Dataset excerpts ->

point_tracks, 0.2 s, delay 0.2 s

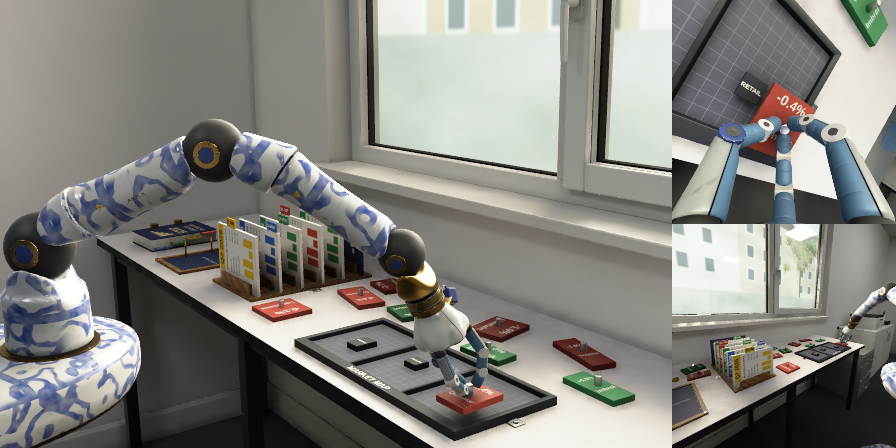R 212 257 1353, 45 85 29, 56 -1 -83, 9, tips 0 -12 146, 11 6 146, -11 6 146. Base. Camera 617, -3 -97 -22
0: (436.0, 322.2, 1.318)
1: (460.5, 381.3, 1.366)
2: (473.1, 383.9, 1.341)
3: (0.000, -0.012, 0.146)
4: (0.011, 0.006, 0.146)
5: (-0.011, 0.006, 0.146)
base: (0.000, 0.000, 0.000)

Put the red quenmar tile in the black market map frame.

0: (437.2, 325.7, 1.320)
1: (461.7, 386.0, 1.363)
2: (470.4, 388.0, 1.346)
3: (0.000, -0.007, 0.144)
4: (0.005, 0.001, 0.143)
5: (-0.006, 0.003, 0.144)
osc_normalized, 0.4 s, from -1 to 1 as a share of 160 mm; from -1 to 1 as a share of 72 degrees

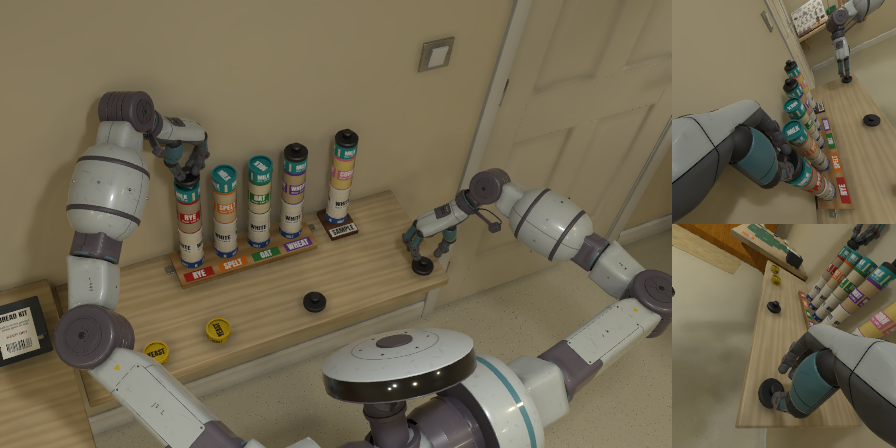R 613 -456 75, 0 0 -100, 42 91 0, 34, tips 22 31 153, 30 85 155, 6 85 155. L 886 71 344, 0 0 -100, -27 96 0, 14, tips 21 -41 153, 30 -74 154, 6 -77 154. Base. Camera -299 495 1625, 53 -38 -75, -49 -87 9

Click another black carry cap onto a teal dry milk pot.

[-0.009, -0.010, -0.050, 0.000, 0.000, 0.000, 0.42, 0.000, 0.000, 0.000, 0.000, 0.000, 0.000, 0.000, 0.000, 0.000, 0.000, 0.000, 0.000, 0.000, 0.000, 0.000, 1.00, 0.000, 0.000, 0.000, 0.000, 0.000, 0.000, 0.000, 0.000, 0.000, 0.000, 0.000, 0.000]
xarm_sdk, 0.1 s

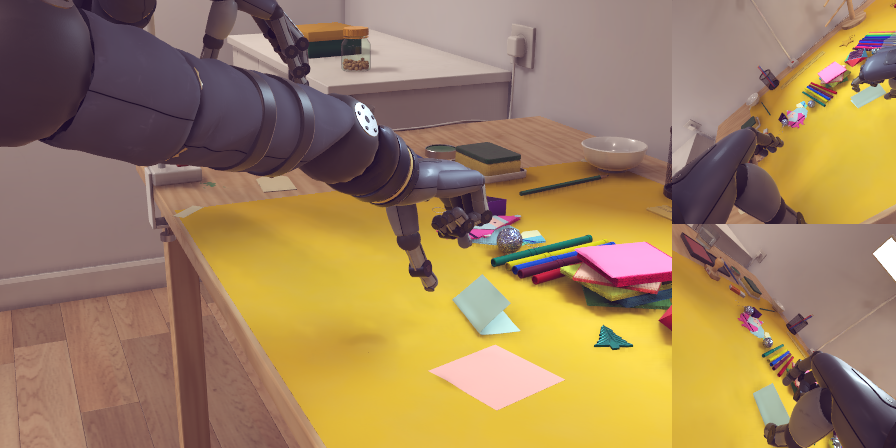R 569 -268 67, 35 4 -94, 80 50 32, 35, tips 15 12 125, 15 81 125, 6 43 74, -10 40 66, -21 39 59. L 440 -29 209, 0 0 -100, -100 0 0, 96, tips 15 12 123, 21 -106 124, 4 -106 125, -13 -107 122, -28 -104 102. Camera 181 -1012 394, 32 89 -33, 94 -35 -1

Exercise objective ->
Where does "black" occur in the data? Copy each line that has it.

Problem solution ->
Put the red quenmar tile in the black market map frame.
Click another black carry cap onto a teal dry milk pot.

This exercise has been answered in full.